Adeta “Haram olmayan her yol mübah” demeye getiriyor. İnsanları kazanabilmek için turistik gezilere varıncaya kadar işaretleri veriyor. Burada Hoca’nın çizdiği yol haritasına kimsenin itirazı olamaz, haram olmayan her yola eyvallah...

Şimdi dönüyoruz aynı yayın grubunun bir üyesi olan STV’de Ramazan’da yayınlanmaya başlayan bir diziye. Adı “Kendimize Doğru”.

Senaryosunu kim yazmışsa, cast seçimini kim yapmışsa ve yönetmeni kimse tek kelime ile alkışlamak lazım diyorum.

Çok başarılı bir dizi olmuş. Sonuna kadar televizyonun başına mıhlanıyorsunuz.

Gelin görün ki dizi sizi bir yerde zıpkın yemiş balığa çeviriyor. Efendim diziye bir girizgah yapalım isterseniz ki, konu daha iyi anlaşılsın. Küçük bir kasaba. Buraya genç bir imam gelir. Badem bıyıklı, modern giyimli ve tahmin edeceğiniz gibi hizmet aşkı ile oraya gelen Fethullah Hoca’nın ışık evlerinde yetişmiş genç bir imamdır.

Orada bir mescit açmak ister. Kasabanın içinde askeri bir garnizon vardır. Oranın komutanı da dizide idealize edilmiş Müslüman, inançlara saygılı bir komutandır, yani Batı Çalışma Grubu mensubu değildir. O komutan nizamiyenin hemen girişindeki büyükçe bir odayı mescit yapılmak üzere bu Fethullahçı genç imama verir.

Genç imam, halkın yardımı ile orayı tefriş eder ve mescidi açar. Kasabada tam bir Türkiye mozaiği vardır. Bayanların açığı, kapalısı, devrimciler ve Fatih Çarşamba, Adıyamancılar ya da Süleymancılara benzeyen daha önce imamlık da yapmış ve orada bir cemati olan, çevresi olan, bunu da o cemaatlere göre belli olan giysilerle tasvir edilen bir kasaba ile karşı karşıya olduğunuzu görmektesinizdir.

Fethullahçı genç ve modern imamın aksine sakallı ve biraz da yobazca bir çerçeve içinde sunulmaktadırlar. Ayrıca bu genç imama çeşitli iftiralar yapmaktan da geri kalmamaktadırlar.
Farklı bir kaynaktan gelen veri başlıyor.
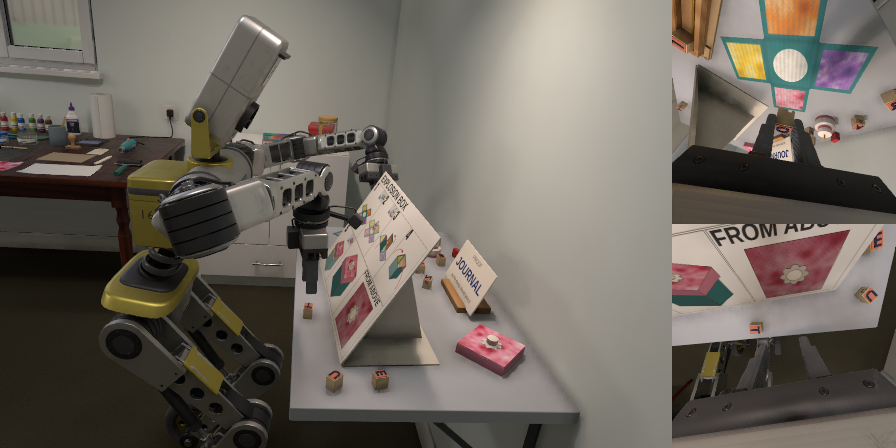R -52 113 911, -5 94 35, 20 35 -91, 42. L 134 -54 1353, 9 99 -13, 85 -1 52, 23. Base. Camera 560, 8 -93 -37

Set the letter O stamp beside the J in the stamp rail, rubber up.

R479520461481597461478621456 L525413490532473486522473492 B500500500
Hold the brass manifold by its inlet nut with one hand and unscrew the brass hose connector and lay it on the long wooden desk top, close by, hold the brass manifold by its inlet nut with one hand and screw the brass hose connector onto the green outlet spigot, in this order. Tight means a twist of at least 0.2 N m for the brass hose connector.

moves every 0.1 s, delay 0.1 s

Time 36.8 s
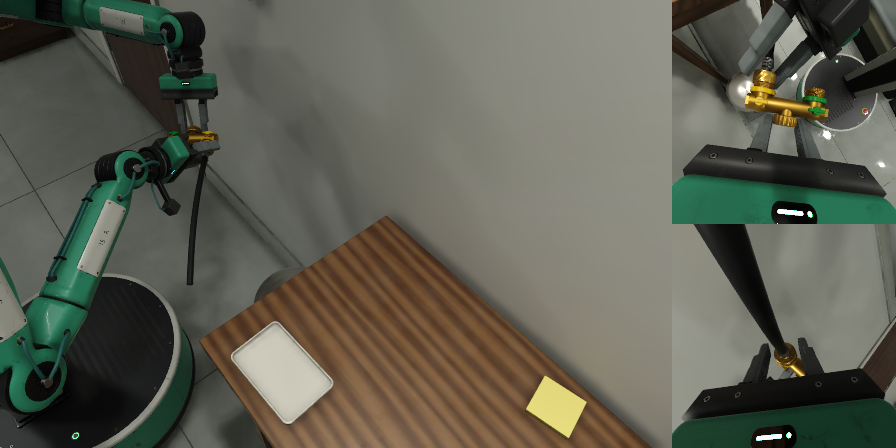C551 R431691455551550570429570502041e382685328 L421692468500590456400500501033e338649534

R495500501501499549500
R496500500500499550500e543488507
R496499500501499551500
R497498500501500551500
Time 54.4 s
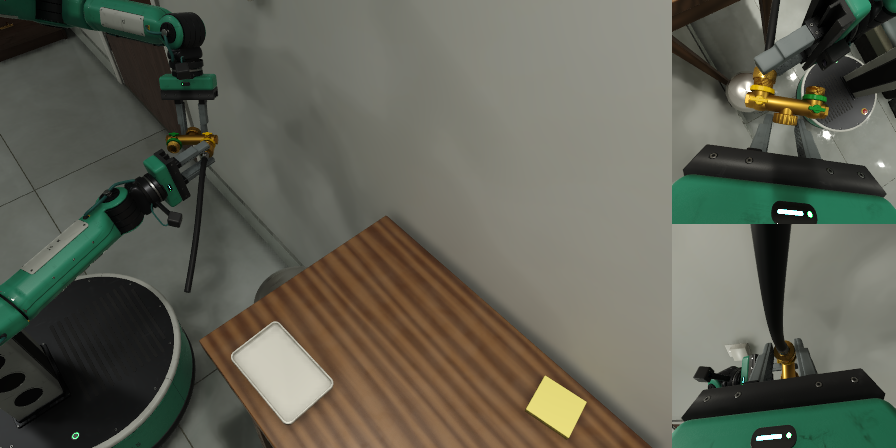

Bu arada imama, kasabanın başörtülü ve pantolonlu genç doktoru ile ilgili çirkin bir dedikodu çıkarır bu sakallı ve korkunç Müslümanlar. Diyanet müfettiş gönderir, o da hain bakışlı, Fethullahçı imama düşmanlık besleyen ve onu suçlu çıkarmak için çabalayan bir prototiptir.

Burada Diyanet de hedef tahtasındadır. Gariptir dizinin ilk bölümlerinde mescitte kadın-erkek sanki karışık bir halde namaz kılarlarken, gelen tepkiden olsa gerek, son günlerde iki cinsin arasına kara bir çarşaf gerilmiştir. Sanki o koyu çarşaf da bir protestonun ekrana yansımış hali gibidir.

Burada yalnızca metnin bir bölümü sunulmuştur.